La importancia de cumplir la voluntad del padre En Marcos 3:35 el Señor declaró: “Todo aquel que hace la voluntad de Dios, ese es mi hermano, y mi hermana, y mi madre”.

Juan 6:38

En última instancia, todas las cosas se resolverán de acuerdo con el propósito eterno de Dios, el cual se estableció antes de que el mundo empezara.
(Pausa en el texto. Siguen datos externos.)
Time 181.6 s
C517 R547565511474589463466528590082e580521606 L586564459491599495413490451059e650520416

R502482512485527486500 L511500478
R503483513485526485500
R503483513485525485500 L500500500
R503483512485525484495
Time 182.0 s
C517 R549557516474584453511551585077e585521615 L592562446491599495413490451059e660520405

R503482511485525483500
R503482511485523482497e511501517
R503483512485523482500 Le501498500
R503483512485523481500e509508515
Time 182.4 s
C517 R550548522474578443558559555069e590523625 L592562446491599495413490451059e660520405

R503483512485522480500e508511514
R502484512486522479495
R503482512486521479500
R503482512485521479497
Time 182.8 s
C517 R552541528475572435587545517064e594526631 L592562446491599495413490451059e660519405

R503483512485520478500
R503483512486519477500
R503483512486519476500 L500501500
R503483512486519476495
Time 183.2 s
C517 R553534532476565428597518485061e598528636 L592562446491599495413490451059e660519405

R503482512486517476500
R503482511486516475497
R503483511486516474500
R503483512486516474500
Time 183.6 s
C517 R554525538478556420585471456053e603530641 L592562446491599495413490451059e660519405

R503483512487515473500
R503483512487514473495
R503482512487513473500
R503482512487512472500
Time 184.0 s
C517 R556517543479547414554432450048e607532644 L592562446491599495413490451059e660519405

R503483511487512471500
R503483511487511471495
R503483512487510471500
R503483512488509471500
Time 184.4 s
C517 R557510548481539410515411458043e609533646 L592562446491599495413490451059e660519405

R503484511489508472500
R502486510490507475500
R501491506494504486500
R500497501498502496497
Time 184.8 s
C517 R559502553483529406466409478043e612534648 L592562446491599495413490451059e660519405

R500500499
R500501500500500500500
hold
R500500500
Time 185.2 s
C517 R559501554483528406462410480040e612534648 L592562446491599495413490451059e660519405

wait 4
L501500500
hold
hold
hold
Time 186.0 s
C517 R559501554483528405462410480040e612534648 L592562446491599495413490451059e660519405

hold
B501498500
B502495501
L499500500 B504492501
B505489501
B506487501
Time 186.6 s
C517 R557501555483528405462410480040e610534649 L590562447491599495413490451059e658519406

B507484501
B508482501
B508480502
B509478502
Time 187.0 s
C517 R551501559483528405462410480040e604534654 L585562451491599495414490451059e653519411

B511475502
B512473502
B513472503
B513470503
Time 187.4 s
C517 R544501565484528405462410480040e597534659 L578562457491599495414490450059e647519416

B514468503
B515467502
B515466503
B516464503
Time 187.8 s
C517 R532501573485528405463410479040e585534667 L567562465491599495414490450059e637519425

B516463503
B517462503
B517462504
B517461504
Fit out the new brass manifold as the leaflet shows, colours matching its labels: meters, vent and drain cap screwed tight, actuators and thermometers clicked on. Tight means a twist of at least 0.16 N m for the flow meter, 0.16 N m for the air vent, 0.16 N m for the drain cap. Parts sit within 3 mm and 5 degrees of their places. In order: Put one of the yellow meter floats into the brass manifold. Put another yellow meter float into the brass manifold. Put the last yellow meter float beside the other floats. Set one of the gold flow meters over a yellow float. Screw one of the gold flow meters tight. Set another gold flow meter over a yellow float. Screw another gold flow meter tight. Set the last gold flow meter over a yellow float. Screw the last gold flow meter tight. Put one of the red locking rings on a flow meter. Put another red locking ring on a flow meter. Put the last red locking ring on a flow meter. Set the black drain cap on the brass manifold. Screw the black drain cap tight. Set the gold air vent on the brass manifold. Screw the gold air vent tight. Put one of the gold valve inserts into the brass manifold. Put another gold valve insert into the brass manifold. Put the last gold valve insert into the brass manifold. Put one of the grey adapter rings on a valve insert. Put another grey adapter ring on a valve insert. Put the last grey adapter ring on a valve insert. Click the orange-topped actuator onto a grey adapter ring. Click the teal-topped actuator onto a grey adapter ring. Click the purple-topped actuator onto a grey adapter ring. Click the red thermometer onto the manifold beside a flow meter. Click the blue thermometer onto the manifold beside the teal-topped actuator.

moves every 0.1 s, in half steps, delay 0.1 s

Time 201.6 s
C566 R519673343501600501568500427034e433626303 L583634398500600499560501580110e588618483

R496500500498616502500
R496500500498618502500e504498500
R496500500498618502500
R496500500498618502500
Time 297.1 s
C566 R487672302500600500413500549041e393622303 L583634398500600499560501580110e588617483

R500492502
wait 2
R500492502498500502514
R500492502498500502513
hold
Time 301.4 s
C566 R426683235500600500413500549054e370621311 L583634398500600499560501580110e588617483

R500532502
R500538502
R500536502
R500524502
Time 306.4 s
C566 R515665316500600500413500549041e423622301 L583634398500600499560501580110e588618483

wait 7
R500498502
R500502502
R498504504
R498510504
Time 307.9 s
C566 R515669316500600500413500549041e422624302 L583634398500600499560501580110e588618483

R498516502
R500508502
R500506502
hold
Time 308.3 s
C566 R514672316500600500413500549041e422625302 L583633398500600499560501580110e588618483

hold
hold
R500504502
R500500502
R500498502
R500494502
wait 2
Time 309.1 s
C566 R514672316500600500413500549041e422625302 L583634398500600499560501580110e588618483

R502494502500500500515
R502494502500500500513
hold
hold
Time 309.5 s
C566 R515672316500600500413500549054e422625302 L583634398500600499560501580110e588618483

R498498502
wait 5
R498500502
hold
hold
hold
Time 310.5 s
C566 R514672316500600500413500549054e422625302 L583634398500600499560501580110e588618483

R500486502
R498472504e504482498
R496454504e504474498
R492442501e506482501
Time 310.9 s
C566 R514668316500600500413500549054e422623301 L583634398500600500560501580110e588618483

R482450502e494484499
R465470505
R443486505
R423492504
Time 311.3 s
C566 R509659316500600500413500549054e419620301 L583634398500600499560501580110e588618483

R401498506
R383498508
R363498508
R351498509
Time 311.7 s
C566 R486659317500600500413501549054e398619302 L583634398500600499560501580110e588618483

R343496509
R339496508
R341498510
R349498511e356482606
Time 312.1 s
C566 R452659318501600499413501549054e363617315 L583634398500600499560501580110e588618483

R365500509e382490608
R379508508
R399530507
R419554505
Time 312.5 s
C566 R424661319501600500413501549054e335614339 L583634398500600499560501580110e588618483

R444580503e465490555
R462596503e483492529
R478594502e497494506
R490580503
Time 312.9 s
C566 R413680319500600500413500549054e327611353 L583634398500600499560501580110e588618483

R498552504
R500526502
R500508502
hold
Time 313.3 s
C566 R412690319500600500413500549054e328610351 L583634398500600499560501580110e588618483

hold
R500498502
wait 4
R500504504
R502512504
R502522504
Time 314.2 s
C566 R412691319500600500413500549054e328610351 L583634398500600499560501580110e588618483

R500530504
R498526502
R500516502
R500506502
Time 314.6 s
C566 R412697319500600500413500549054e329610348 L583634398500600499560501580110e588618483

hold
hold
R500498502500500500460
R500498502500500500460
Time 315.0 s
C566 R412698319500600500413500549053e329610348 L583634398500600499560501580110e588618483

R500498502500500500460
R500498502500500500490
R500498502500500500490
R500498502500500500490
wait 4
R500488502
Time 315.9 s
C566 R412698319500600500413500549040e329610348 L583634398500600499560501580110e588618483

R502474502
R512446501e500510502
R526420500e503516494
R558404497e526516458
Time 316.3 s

Pablo expresó esa verdad cuando declaró a los efesios que Dios “hace todas las cosas según el designio de su voluntad” (Efesios 1:11). Pero la mayor parte de lo que sucede en este mundo perverso, caído y plagado de pecado es contrario al propósito de Dios

TRES ASPECTOS DE LA VOLUNTAD DE DIOS

Una adecuada comprensión de la voluntad de Dios revela por qué esa trágica realidad está perfectamente de acuerdo con su absoluta soberanía. Los teólogos distinguen tres aspectos de la voluntad de Dios, según observa R. C. Sproul de manera oportuna: Cuando hablamos de la voluntad de Dios lo hacemos al menos en tres maneras diferentes. Al concepto más amplio se le conoce como

    1. Voluntad de Dios legislante, soberana u oculta

Es el concepto más amplio de la voluntad de Dios. Es aquella mediante la cual soberanamente Él ordena todo lo que ha de acontecer. Puesto que Dios es soberano y su voluntad no se puede frustrar, podemos estar seguros de que nada ocurre en lo cual Él no tenga el control. Aunque a menudo la voluntad soberana de Dios se nos oculta hasta después que acontece, hay un aspecto de su voluntad que es claro para nosotros:

    2. Voluntad establecida mediante las reglas

Este es el aspecto de su voluntad más claro. Aquí Dios revela su voluntad por medio de su santa ley… Este aspecto de la voluntad de Dios se revela tanto en su Palabra como en nuestras conciencias, por la cual Él ha escrito su ley moral en nuestros corazones

Romanos 2:14-15

Tenemos el poder o la capacidad de frustrar la voluntad de Dios establecida mediante las reglas, aunque no el derecho de hacerlo.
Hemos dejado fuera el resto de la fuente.